8. The method for evaluating the life of an ultrafiltration membrane according to claim 6 or 7, characterized in that: The model parameters corresponding to the primary life assessment model include the slope of the first fitting curve, the intercept of the first fitting curve, the slope of the second fitting curve, and the intercept of the second fitting curve; In the process of evaluating each primary life assessment model and adjusting each primary life assessment model based on the evaluation results, the following steps are performed: Evaluate the goodness of fit and prediction accuracy of each primary life assessment model; Determine whether the goodness of fit of each primary life evaluation model is greater than a preset goodness of fit value, and whether the prediction accuracy of each primary life evaluation model is greater than a preset accuracy value; In response to the goodness of fit of each primary life assessment model being greater than a preset goodness of fit value, and the prediction accuracy of each primary life assessment model being greater than a preset accuracy value, the parameters of each primary life assessment model are not adjusted; In response to the fact that the goodness of fit of the primary life evaluation model is not greater than the preset goodness value, or the prediction accuracy of the primary life evaluation model is not greater than the preset accuracy value, the parameters of the corresponding primary life evaluation model are adjusted until the goodness of fit of the corresponding primary life evaluation model is greater than the preset goodness of fit value, and the prediction accuracy of the corresponding primary life evaluation model is greater than the preset accuracy value.

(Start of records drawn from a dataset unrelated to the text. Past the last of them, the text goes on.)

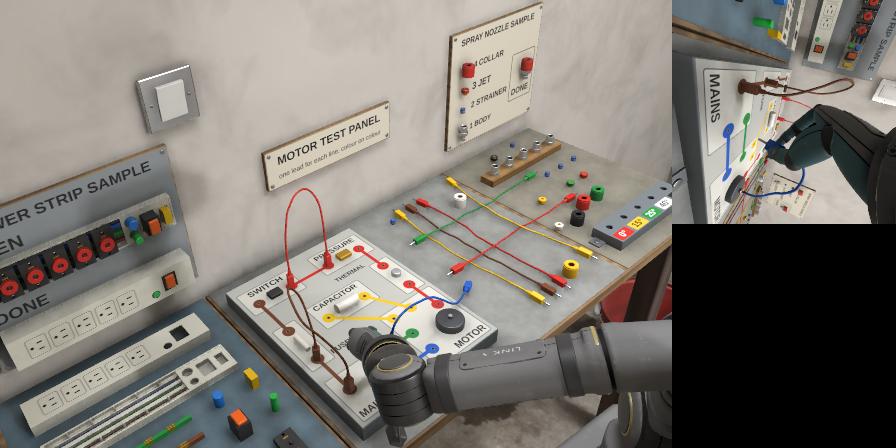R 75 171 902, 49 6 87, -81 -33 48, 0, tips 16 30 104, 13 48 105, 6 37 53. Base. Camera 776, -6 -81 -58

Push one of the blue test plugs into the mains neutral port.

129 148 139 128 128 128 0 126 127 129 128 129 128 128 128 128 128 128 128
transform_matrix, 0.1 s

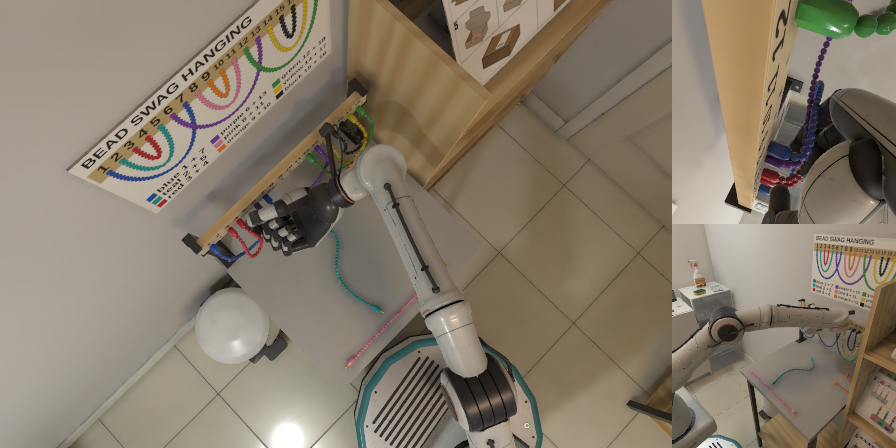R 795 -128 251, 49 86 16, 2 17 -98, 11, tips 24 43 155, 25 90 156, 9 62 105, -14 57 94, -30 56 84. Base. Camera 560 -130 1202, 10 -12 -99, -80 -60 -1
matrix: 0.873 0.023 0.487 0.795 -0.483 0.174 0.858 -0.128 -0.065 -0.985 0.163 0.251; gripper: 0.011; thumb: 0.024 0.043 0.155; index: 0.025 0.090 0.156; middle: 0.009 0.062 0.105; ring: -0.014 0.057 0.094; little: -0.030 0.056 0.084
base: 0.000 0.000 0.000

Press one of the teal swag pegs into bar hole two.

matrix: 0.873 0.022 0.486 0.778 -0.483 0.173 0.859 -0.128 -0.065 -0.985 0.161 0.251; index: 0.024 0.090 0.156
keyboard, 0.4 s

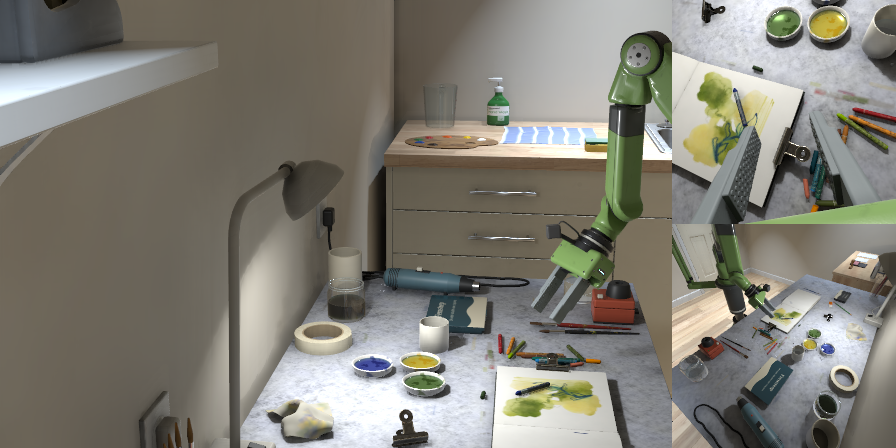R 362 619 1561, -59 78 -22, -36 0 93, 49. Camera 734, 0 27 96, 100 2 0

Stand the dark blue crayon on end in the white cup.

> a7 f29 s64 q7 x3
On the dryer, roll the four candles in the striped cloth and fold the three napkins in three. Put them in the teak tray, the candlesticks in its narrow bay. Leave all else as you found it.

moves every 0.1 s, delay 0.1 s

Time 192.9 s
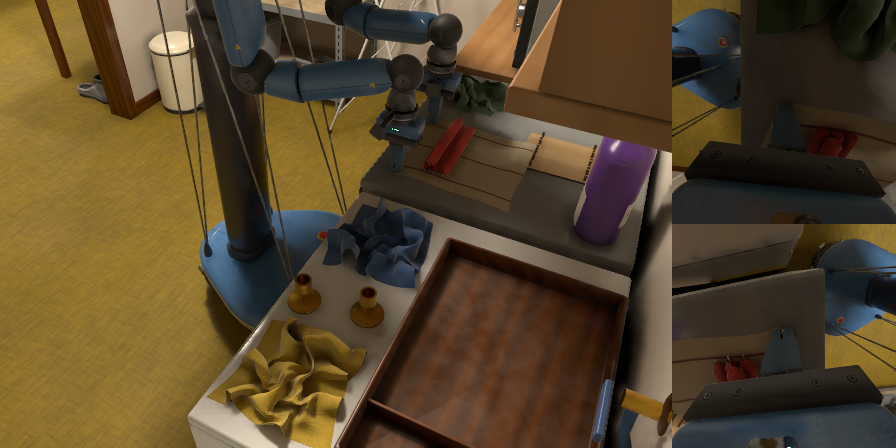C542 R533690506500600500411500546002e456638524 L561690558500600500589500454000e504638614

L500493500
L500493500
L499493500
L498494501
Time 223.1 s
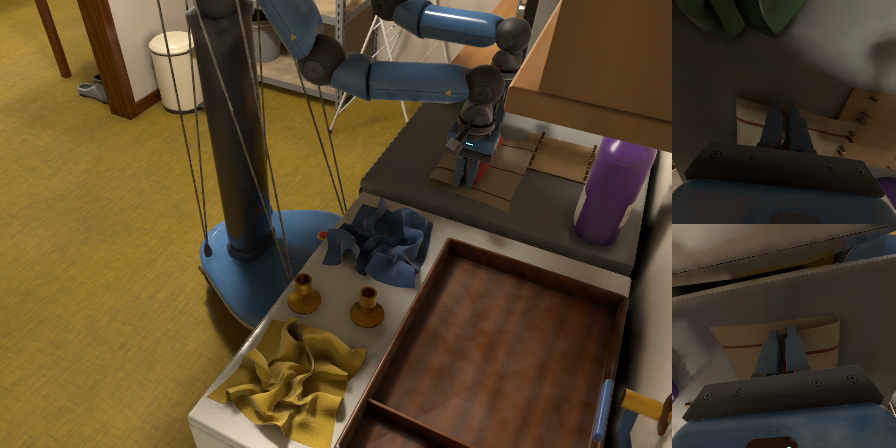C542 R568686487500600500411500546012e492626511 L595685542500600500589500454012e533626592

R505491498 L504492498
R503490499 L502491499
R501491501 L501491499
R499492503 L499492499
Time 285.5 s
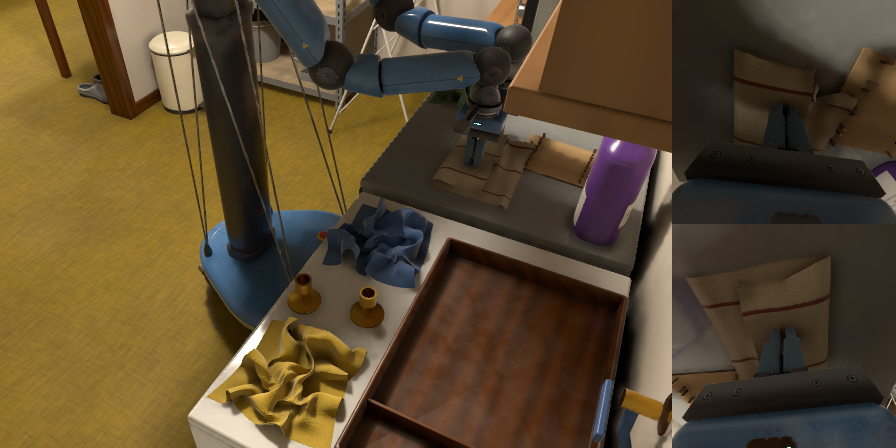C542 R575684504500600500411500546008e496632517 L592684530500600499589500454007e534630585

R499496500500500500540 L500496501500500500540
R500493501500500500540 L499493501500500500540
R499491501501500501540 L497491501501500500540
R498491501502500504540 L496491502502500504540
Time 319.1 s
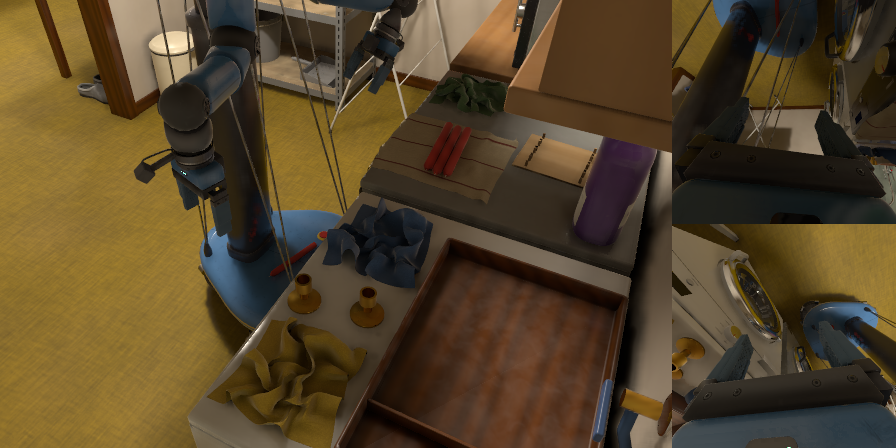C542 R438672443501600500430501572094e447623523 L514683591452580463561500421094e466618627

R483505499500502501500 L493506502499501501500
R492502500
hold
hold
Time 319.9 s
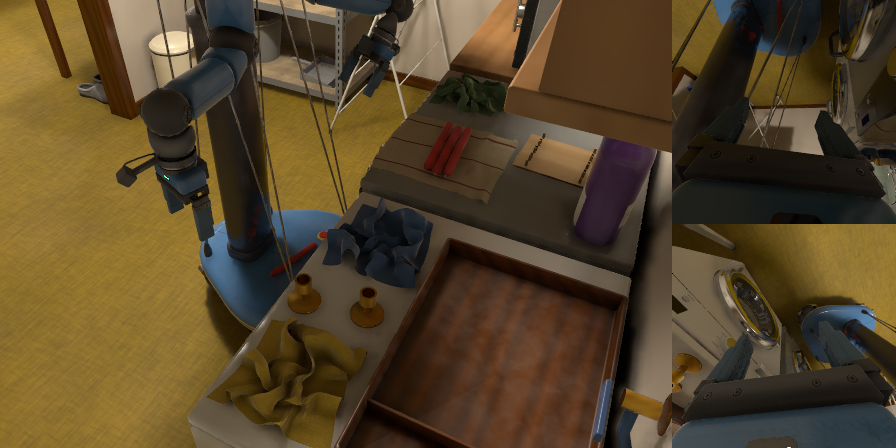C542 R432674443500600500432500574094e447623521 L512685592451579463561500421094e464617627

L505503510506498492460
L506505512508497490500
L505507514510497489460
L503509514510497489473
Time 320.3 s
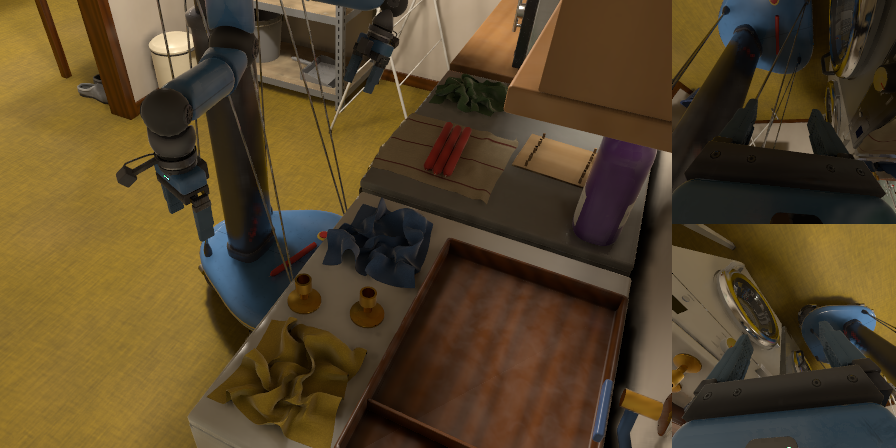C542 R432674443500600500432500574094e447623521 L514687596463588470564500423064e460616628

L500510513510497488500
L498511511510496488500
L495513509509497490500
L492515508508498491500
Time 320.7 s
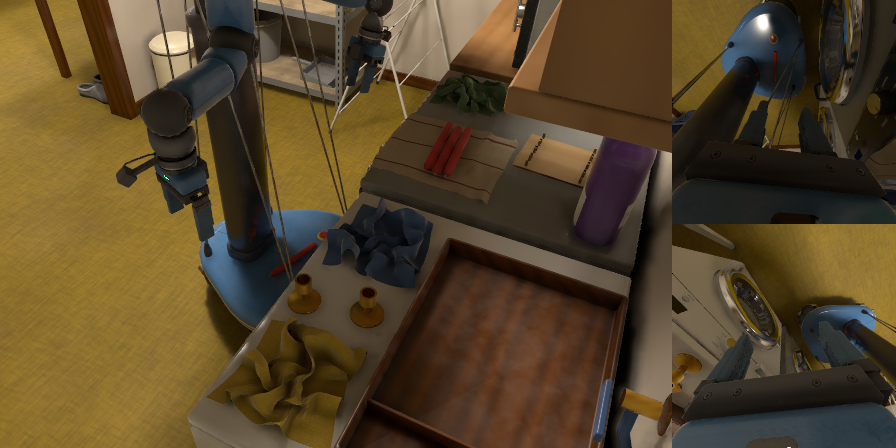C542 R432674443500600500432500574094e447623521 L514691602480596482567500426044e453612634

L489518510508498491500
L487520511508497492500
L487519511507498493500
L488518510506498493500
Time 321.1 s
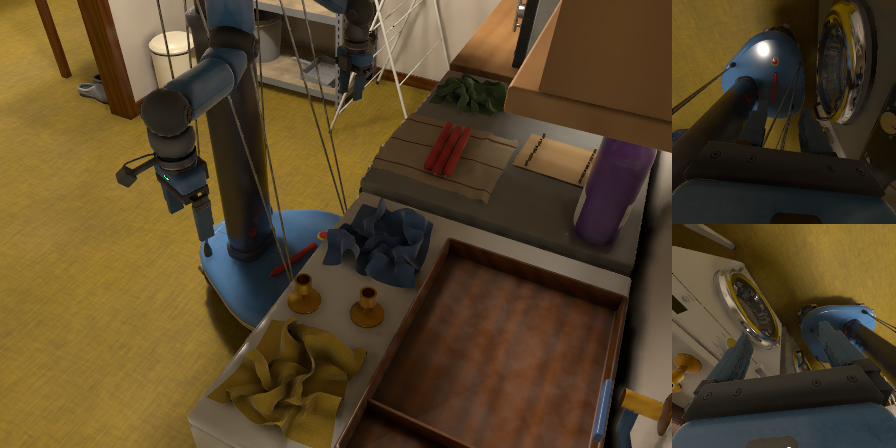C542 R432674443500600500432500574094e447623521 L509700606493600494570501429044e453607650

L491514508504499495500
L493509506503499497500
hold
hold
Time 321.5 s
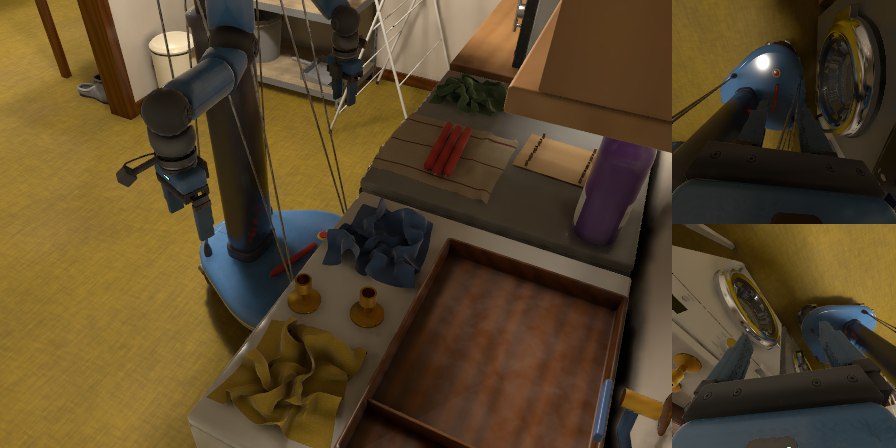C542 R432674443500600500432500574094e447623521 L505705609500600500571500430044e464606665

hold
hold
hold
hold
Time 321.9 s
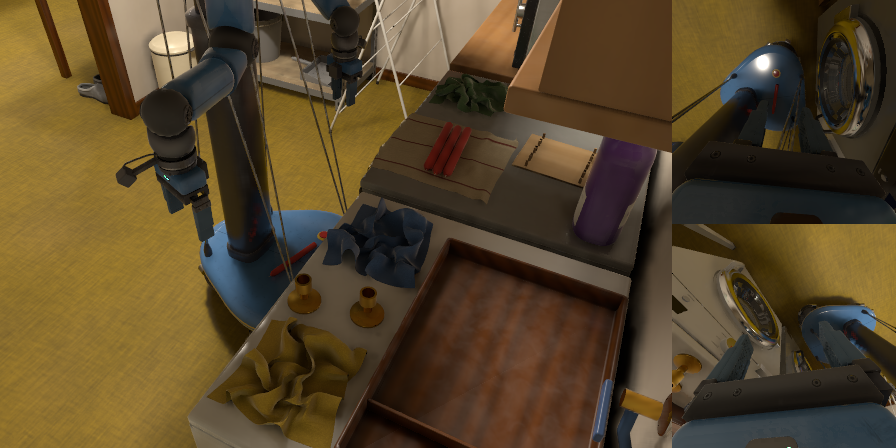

9. The method for evaluating the life of an ultrafiltration membrane according to claim 1, characterized in that: In the process of obtaining a plurality of life prediction values ​​corresponding to the ultrafiltration membrane array, each life evaluation model performs the following steps: Acquire data corresponding to the auxiliary indicator of life assessment at the intersection of the first fitting curve and the second fitting curve in the corresponding coordinate system; The data corresponding to the auxiliary indicators of life assessment are converted into life prediction values.

10. An ultrafiltration membrane life assessment system, characterized in that: The system includes a front-end module, a back-end module, a database module and an algorithm module; The front-end module is used to receive instructions input by the user and display the corresponding data stored in the database module based on the instructions; The back-end module is used to receive the data sent by the front-end module and pass the data to the algorithm module for processing; The database module is used to store data corresponding to multiple ultrafiltration membrane evaluation indicators within a historical operation cycle; The algorithm module is used to execute the ultrafiltration membrane life assessment method as described in any one of claims 1-9.